Carbohydrate-Dedicated Force Fields and Their Contribution to the Understanding of the Relation between Conformational Degrees of Freedom in Carbohydrate Molecules

Session: 
PS1 Poster session 1 Odd numbers
Code: 
P179
Location (hall): 
Foyer
Start/end time: 
Monday, July 1, 2019 - 15:45 to 17:15
Wojciech
Plazinski

Wojciech Plazinski1, Karina Nester1, Karolina Gaweda1

1Institute of Catalysis and Surface Chemistry, Krakow, Poland

The understanding of the mechanisms governing the carbohydrate structural and conformational properties is still far behind those concerning other biologically-relevant polymers (e.g. proteins or nucleic acids). The problem partially lies in the lack of the appropriate tools, including validated computational techniques tailored to study carbohydrate-containing systems. This presentation describes our systematic study oriented at development of carbohydrate-dedicated molecular mechanics force fields that can be apply in order to investigate the conformational properties of wide class of carbohydrate mono-, di-, oligo- and polymers in the presence of aqueous solvent as well as of other species of interest (e.g. metal ions).
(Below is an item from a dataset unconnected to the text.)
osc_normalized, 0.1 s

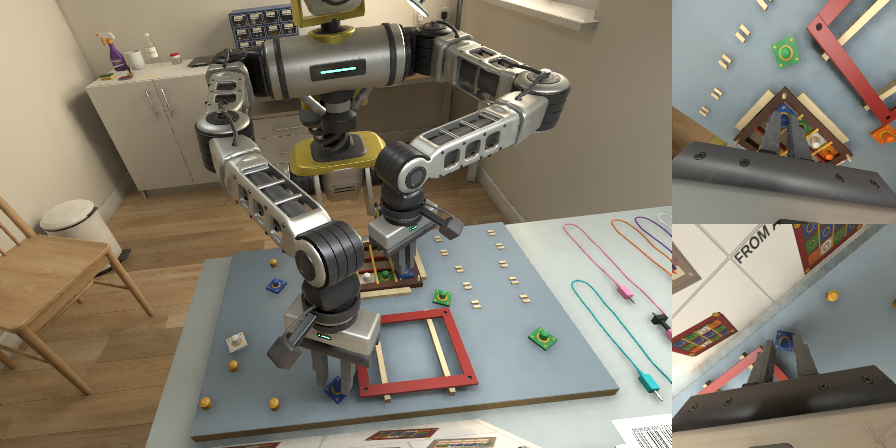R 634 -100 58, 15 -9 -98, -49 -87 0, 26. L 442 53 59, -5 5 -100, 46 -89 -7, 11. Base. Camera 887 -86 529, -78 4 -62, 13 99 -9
In particular, we are going to present the capabilities of the newly developed extensions of the GROMOS force field in the context of molecular dynamics simulation-based studies on oligo/polymer chains: (i) composed of building blocks of unfunctionalized pyranoses; (ii) composed of building blocks of uronates (protonated, anionic or esterified); (iii) composed of building blocks of unfunctionalized furanoses (fructans); (iv) composed of heterogeneous building blocks belonging to any of the above groups; (v) of uronates (e.g. alginate or pectin) interacting with bivalent metal ions. The results of our study provide an insight into the structural features of carbohydrate-based polymers and carbohydrates-bivalent ions complexes. This includes the description of the refined, dynamic structure of the pectin-Ca2+ and alginate-Ca2+ complexes. Furthermore, we show how the ‘local’ degrees of freedom considered at the level of monomers (e.g. ring shape) can influence the ‘global’ structural features exhibited at the level of polymer chain. Our research show how these ‘local’ properties can be rationally altered (e.g. by the change of environment or chemical modification of the monomer substituents) in order to obtain the desired structure of longer chains. This finding creates new directions in rational design of solution-characteristic properties of carbohydrate-based polymers.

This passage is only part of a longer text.